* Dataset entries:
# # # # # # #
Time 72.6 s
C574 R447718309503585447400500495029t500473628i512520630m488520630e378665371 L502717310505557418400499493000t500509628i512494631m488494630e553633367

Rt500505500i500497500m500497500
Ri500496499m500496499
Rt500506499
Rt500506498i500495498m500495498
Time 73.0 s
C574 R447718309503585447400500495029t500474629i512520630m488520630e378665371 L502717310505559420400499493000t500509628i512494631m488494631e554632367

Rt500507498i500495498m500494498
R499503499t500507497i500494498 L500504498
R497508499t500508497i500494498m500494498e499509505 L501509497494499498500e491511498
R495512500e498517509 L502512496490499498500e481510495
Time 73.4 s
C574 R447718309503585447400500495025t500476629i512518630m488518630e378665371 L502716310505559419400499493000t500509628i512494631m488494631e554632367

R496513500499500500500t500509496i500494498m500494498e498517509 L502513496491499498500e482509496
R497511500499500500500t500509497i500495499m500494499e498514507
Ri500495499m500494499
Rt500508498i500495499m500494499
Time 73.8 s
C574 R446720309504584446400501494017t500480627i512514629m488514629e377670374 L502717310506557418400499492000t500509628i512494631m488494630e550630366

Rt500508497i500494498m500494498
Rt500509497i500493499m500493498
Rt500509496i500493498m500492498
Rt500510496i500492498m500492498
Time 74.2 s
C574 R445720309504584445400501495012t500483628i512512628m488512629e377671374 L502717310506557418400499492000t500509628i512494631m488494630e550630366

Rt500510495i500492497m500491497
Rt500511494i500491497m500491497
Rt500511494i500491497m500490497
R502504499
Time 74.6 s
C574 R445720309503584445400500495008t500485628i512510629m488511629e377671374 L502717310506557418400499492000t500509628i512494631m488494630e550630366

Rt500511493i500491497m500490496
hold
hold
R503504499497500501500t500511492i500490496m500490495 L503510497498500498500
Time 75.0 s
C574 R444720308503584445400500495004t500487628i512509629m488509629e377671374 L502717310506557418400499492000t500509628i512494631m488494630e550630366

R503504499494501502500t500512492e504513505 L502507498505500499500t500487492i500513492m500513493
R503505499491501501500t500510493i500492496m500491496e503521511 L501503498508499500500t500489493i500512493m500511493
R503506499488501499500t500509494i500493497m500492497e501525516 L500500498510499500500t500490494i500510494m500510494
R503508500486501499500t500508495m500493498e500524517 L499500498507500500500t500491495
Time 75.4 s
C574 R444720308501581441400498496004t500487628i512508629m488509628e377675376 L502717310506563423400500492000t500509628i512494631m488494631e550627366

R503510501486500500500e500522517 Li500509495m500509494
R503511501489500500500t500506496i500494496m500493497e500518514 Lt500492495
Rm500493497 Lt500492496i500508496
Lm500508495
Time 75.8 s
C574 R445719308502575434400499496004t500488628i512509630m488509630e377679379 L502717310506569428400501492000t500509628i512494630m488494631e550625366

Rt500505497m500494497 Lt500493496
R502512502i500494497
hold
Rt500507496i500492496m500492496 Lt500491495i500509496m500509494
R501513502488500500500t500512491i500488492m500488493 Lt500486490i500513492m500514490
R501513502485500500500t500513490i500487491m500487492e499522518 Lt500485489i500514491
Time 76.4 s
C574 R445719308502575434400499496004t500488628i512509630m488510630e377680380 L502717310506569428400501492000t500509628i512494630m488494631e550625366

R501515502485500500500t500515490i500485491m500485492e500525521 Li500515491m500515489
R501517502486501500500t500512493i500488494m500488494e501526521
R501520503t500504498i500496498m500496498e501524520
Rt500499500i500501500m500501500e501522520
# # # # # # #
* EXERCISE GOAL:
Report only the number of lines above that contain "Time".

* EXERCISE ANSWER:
10